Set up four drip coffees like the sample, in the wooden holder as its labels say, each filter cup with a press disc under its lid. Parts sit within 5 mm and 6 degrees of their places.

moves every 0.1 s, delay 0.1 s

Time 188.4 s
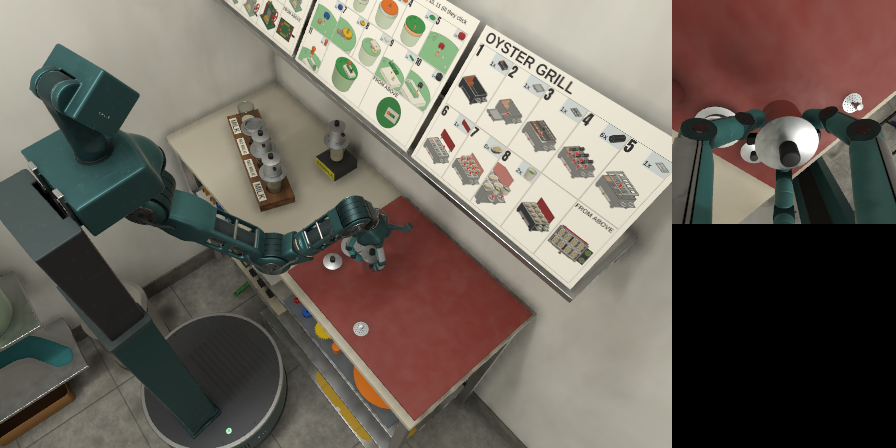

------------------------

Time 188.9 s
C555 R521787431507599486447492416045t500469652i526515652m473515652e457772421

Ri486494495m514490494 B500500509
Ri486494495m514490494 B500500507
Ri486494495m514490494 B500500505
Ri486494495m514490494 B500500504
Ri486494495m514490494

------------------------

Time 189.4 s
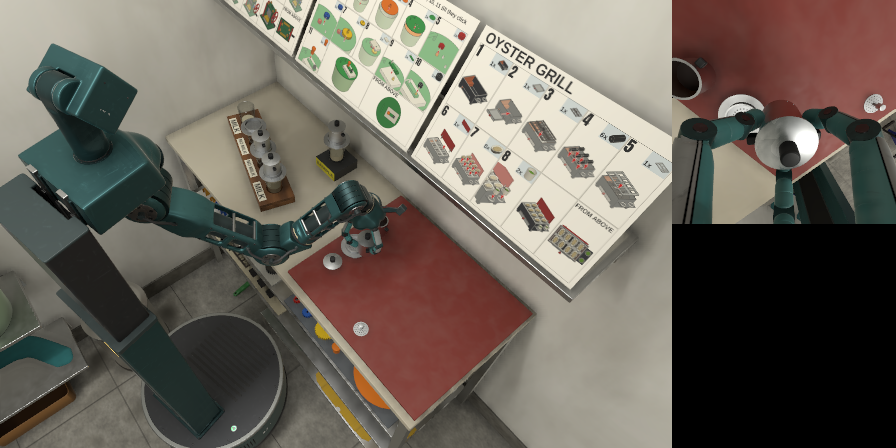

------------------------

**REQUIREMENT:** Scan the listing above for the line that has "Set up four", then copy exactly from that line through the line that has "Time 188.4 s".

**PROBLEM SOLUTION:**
Set up four drip coffees like the sample, in the wooden holder as its labels say, each filter cup with a press disc under its lid. Parts sit within 5 mm and 6 degrees of their places.

moves every 0.1 s, delay 0.1 s

Time 188.4 s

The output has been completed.